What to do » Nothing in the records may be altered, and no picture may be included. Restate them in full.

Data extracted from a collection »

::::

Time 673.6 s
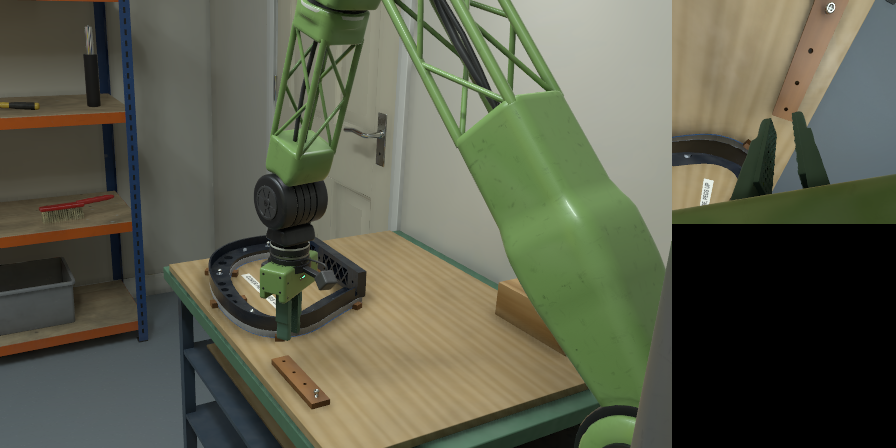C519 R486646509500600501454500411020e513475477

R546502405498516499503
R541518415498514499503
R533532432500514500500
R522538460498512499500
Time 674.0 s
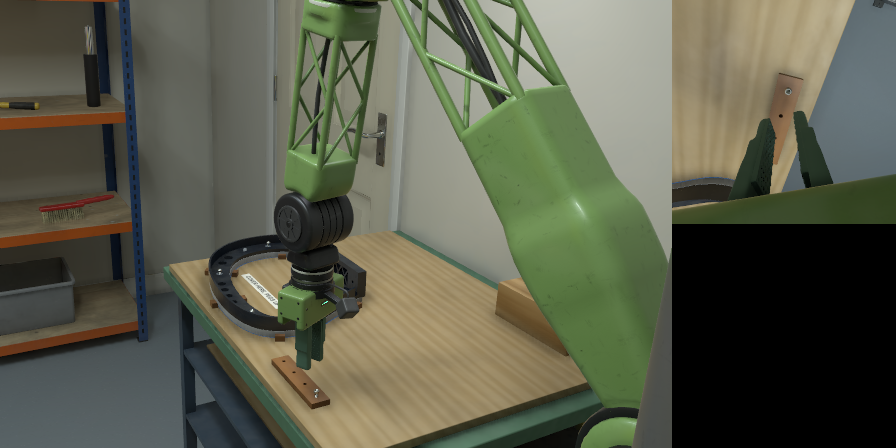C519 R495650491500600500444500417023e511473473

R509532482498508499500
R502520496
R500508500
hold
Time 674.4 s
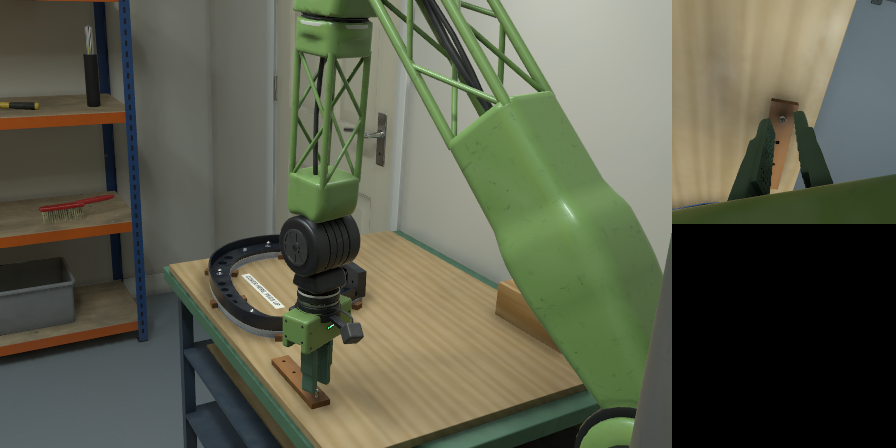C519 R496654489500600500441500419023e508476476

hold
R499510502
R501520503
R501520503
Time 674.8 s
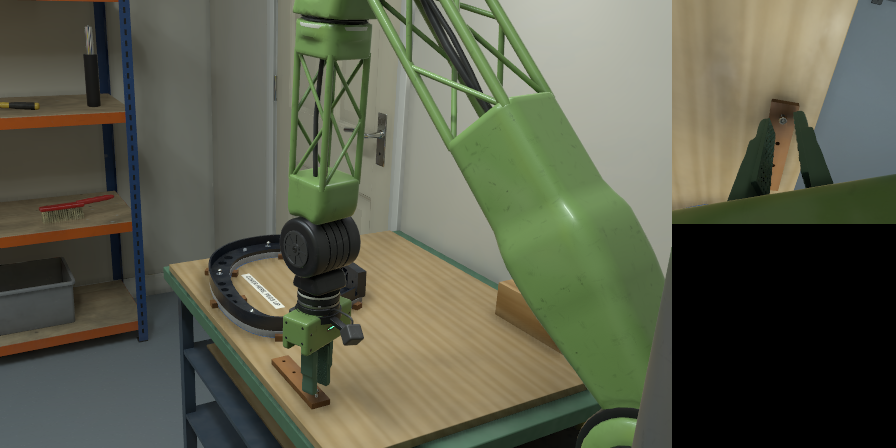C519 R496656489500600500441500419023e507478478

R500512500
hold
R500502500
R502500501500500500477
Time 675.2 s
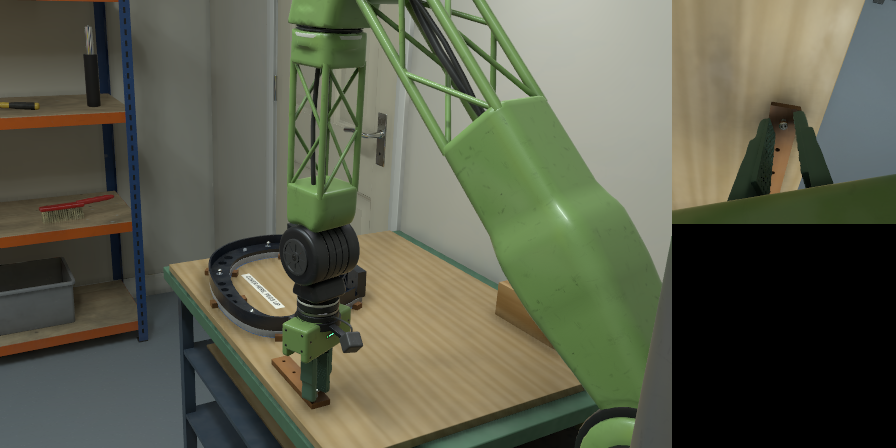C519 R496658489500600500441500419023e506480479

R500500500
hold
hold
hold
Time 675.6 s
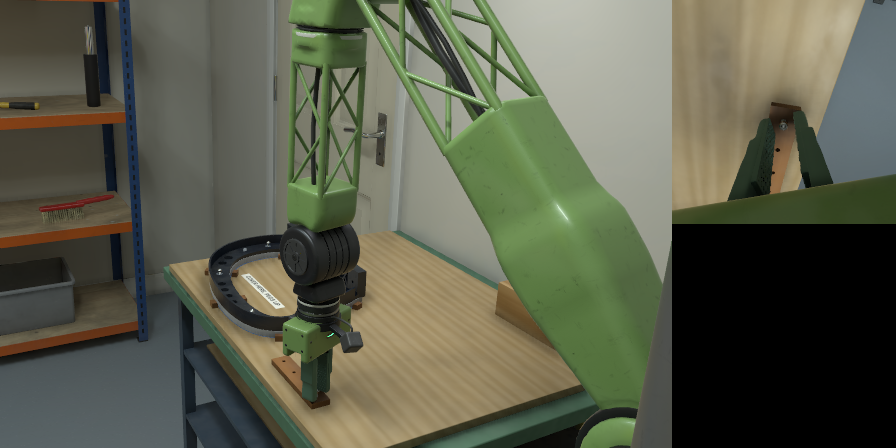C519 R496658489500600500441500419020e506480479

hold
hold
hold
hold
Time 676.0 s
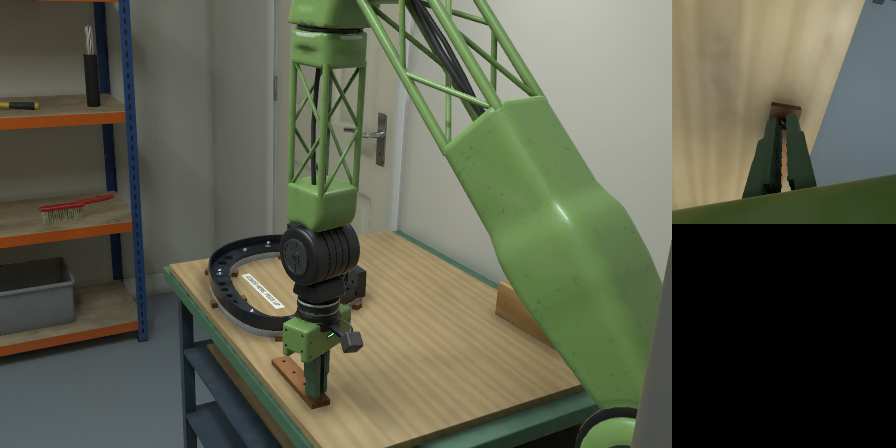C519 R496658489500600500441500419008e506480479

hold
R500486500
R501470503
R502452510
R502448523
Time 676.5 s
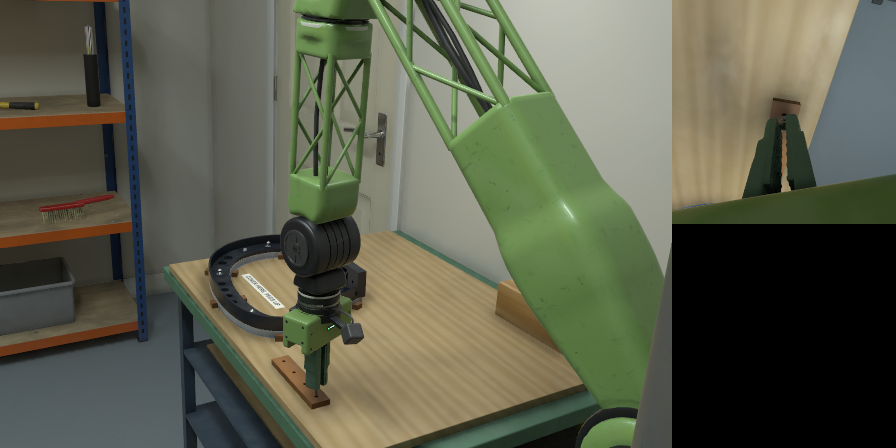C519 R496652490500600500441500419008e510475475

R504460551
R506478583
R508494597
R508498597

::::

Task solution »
Time 673.6 s
C519 R486646509500600501454500411020e513475477

R546502405498516499503
R541518415498514499503
R533532432500514500500
R522538460498512499500
Time 674.0 s
C519 R495650491500600500444500417023e511473473

R509532482498508499500
R502520496
R500508500
hold
Time 674.4 s
C519 R496654489500600500441500419023e508476476

hold
R499510502
R501520503
R501520503
Time 674.8 s
C519 R496656489500600500441500419023e507478478

R500512500
hold
R500502500
R502500501500500500477
Time 675.2 s
C519 R496658489500600500441500419023e506480479

R500500500
hold
hold
hold
Time 675.6 s
C519 R496658489500600500441500419020e506480479

hold
hold
hold
hold
Time 676.0 s
C519 R496658489500600500441500419008e506480479

hold
R500486500
R501470503
R502452510
R502448523
Time 676.5 s
C519 R496652490500600500441500419008e510475475

R504460551
R506478583
R508494597
R508498597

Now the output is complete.